Dos párrafos y tres palabras, sólo dos párrafos fueron suficientes para condensar: 1) el problema de la vacuidad esencial de la palabra, su incapacidad para imponerse ante lo empírico: Palabras inútiles. Las cosas siguen lo mismo, día tras día: pelotones de policías saliendo, volviendo: tranvías yendo, viniendo; 2) La muerte y la regeneración constante del género humano: Nace uno por segundo en algún sitio. Otro muere cada segundo. 3) La mística de una afinidad trascendental: todos están lavados en la sangre del cordero. 4) La espacialidad, como movimiento: Una ciudad entera pasa allá, otra ciudad entera viene, pasando allá también: otra viniendo, pasando. 5) La crítica materialista: Compran todo el sitio a fuerza de oro y sin embargo siguen teniendo todo el oro.

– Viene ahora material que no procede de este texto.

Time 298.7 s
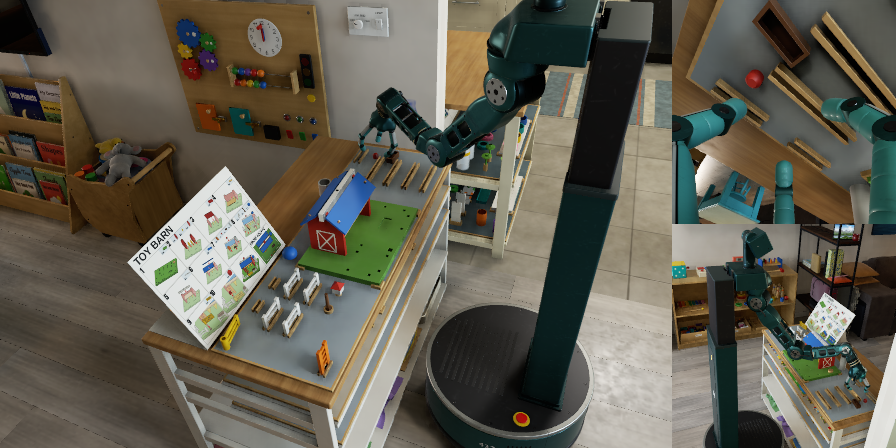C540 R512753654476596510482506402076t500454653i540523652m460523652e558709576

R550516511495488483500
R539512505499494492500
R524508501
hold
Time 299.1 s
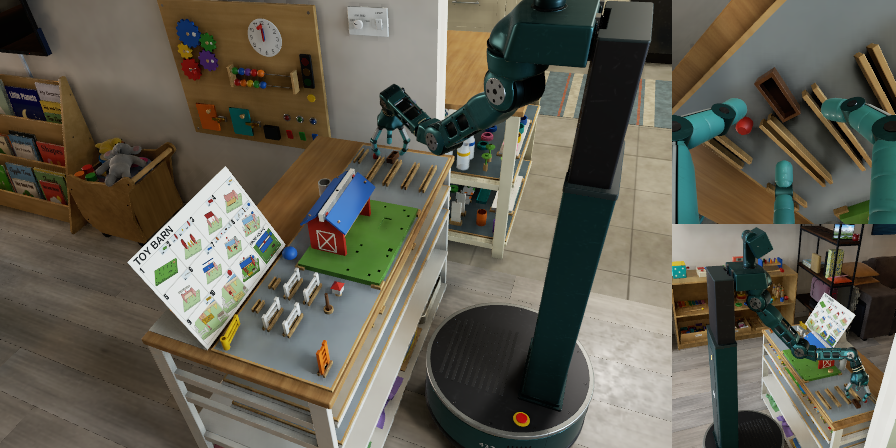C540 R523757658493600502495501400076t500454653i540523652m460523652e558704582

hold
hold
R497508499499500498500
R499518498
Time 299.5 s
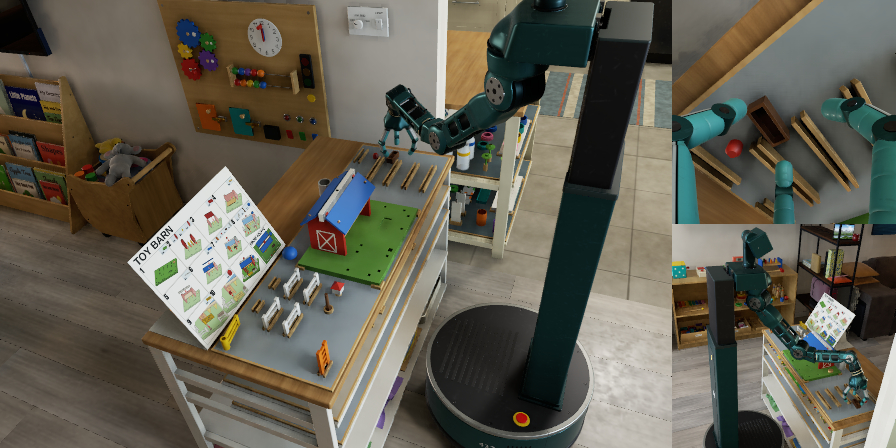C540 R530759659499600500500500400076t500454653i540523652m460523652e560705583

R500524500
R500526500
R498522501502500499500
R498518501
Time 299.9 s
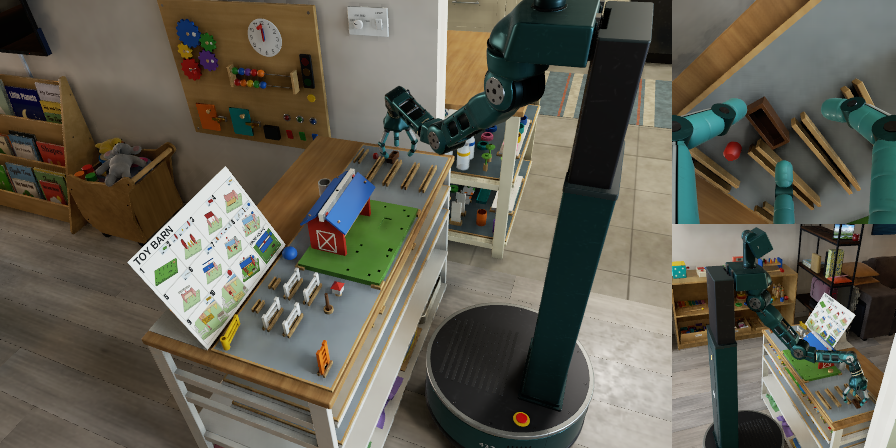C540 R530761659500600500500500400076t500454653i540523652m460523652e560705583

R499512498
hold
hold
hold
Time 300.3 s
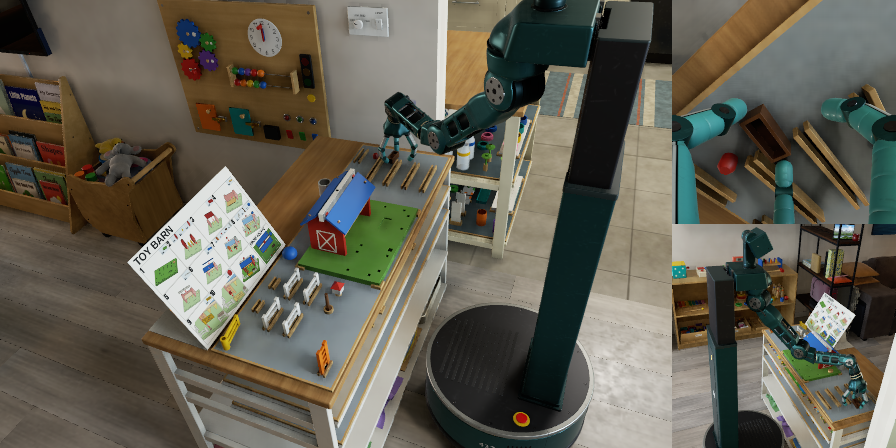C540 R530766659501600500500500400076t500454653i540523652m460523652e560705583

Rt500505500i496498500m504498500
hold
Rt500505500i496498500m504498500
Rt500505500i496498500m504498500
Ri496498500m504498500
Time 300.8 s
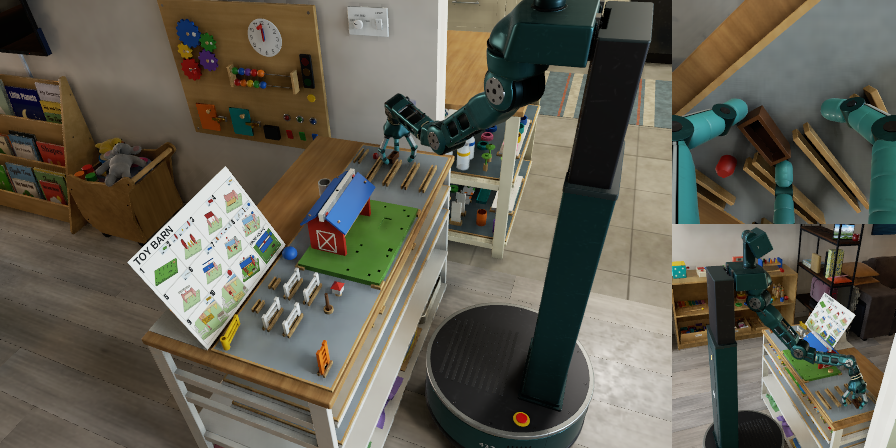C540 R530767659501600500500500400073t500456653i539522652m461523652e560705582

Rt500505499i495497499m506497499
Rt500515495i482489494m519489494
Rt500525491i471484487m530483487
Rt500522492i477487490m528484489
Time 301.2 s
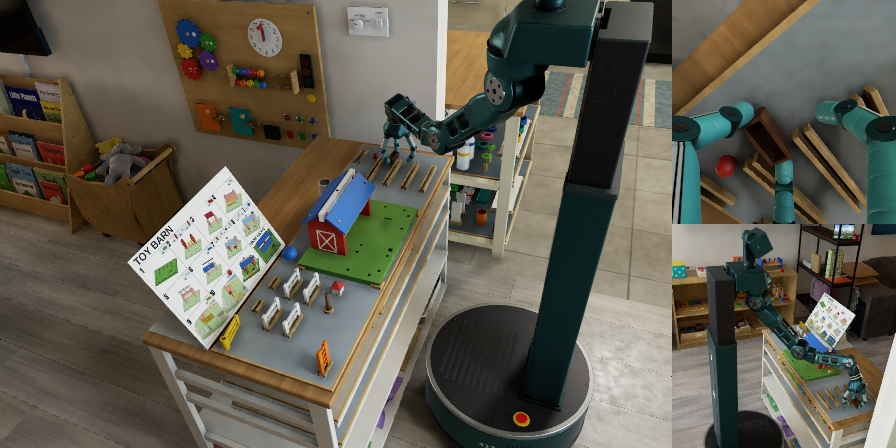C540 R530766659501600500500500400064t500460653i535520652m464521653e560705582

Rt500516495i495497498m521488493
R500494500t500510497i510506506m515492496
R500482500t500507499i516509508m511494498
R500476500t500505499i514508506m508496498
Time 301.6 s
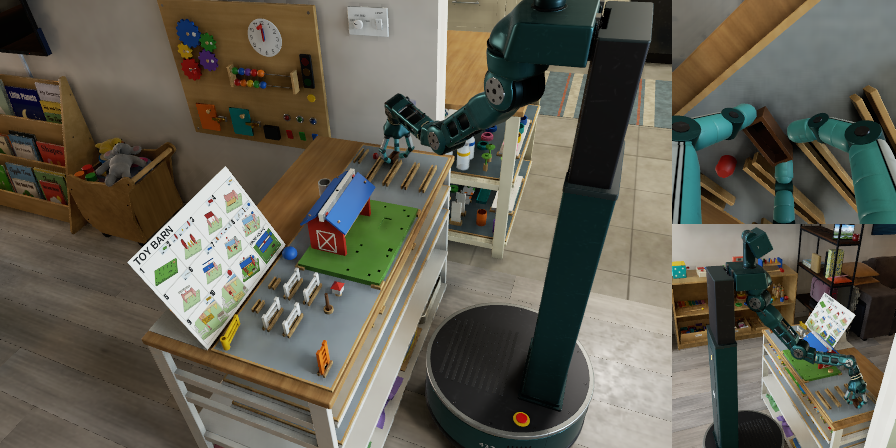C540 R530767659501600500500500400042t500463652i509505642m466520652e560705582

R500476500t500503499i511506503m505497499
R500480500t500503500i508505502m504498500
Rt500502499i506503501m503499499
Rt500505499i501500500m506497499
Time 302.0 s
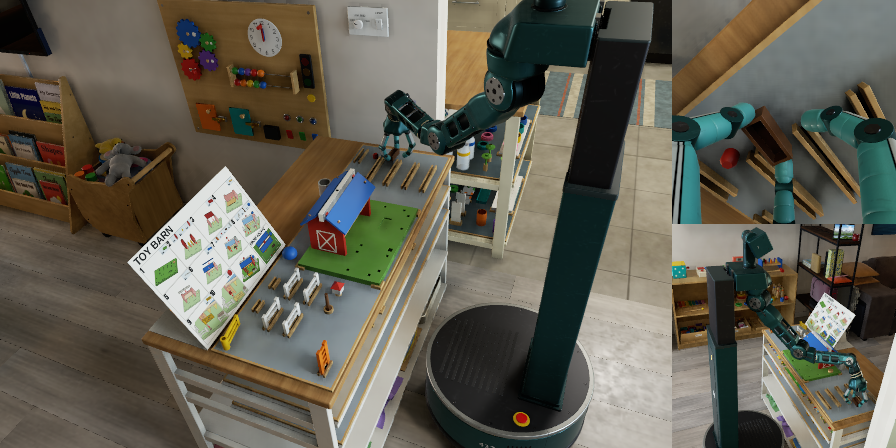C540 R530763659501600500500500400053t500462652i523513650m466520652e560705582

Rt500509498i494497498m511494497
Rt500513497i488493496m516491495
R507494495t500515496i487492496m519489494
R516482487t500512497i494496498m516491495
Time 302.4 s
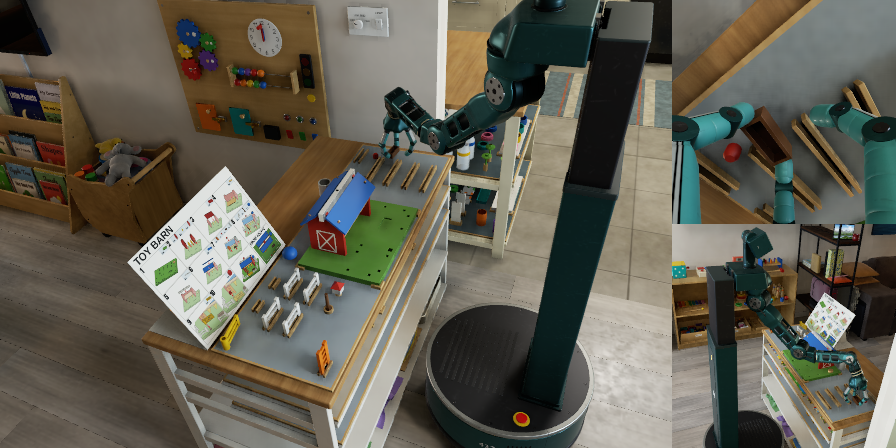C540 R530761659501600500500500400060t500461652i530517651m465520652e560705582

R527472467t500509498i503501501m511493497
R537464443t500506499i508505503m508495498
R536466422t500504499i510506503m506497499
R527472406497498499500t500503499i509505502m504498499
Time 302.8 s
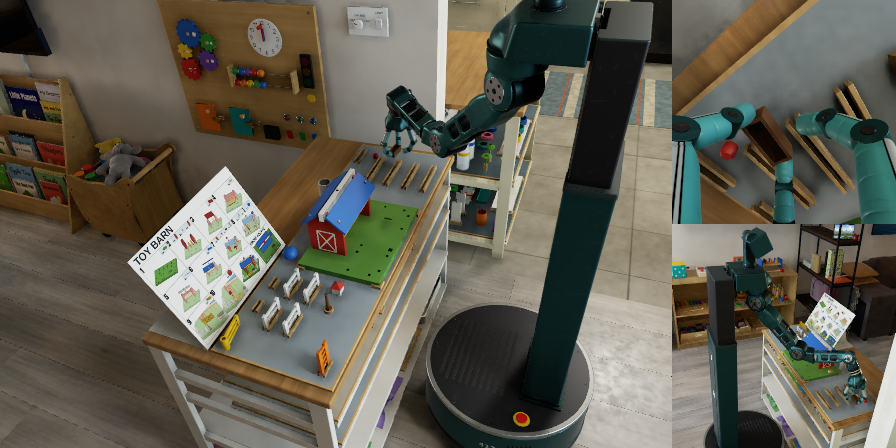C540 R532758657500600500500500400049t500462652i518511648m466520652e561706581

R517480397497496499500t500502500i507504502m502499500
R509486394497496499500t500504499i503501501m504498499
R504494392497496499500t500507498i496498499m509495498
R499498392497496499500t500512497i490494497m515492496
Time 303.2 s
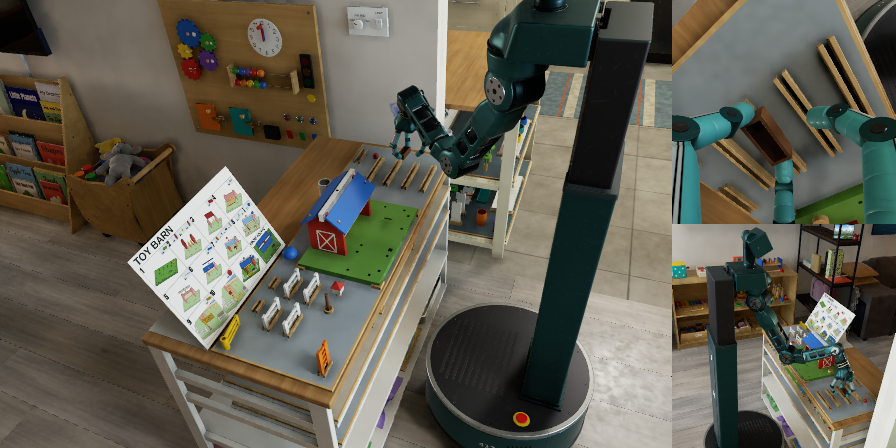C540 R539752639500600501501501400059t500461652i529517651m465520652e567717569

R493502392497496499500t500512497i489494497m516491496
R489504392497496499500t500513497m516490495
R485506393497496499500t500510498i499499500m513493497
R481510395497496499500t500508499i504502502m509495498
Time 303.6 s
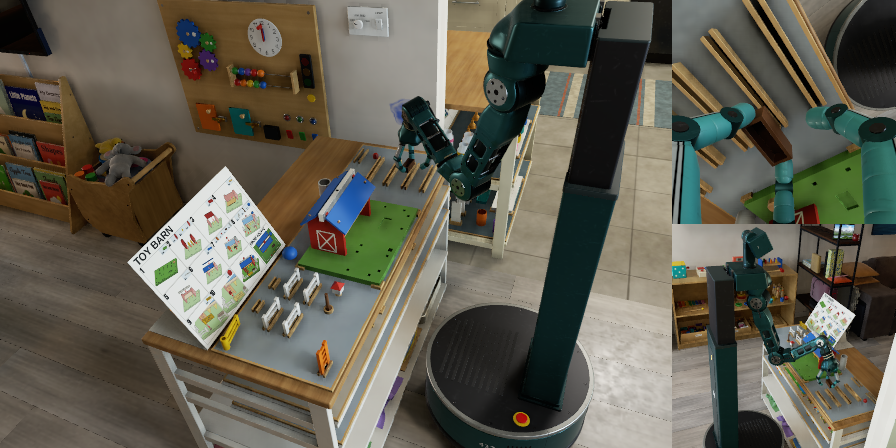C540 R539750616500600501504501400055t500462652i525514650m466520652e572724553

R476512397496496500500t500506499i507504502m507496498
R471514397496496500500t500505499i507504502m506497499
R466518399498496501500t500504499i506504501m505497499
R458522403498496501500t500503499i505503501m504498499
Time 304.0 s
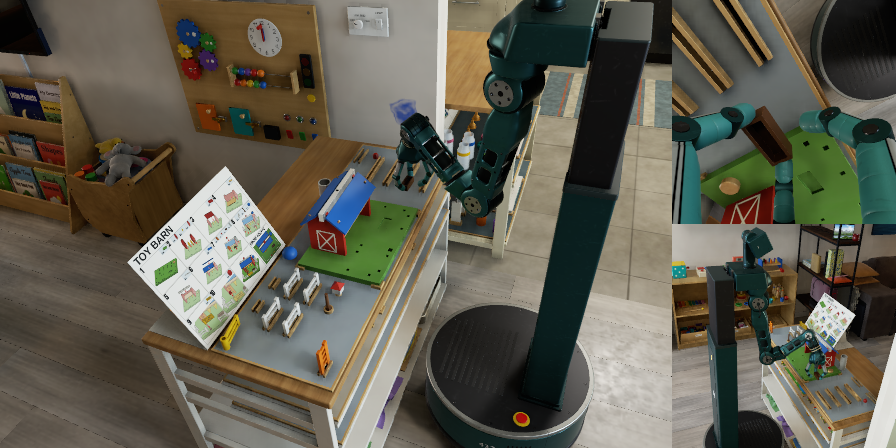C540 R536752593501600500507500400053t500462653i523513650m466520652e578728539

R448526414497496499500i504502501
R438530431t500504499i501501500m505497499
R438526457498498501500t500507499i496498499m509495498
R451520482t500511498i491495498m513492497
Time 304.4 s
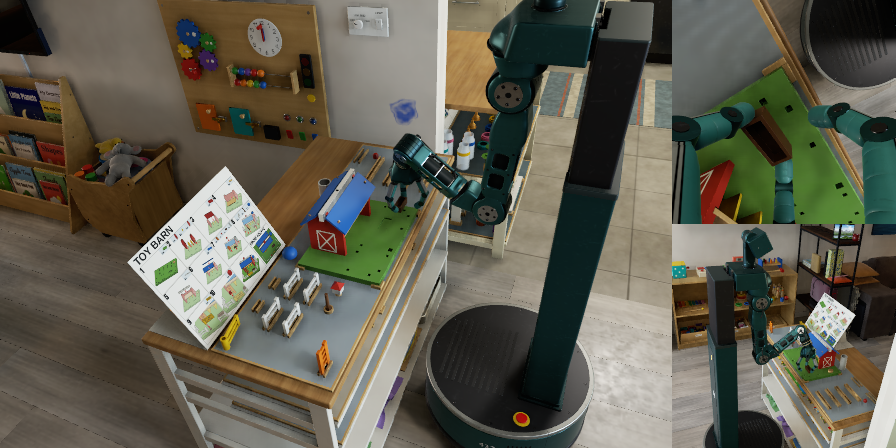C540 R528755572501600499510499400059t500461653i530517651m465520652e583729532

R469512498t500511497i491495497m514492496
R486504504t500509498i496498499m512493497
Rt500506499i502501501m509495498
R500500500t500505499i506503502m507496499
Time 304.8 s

Hay una estafa ahí, no sé dónde. 6) El tiempo, el espacio y la explotación del trabajo de los hombres: Amontonados en ciudades, erosionados siglo tras siglo. Pirámides en la arena. Construidas sobre pan y cebolla. Esclavos. Muralla de la China. Babilonia y 7) El absurdo existencial de ser para la muerte: Nadie es nada.
(*) Fragmento del trabajo Problemáticas filosóficas en torno a la Teoría Crítica, presentado por el autor en el marco del Seminario Barranco de “Epistemología de las Ciencias Sociales”, perteneciente a la Maestría en Ciencias Sociales de la UNL.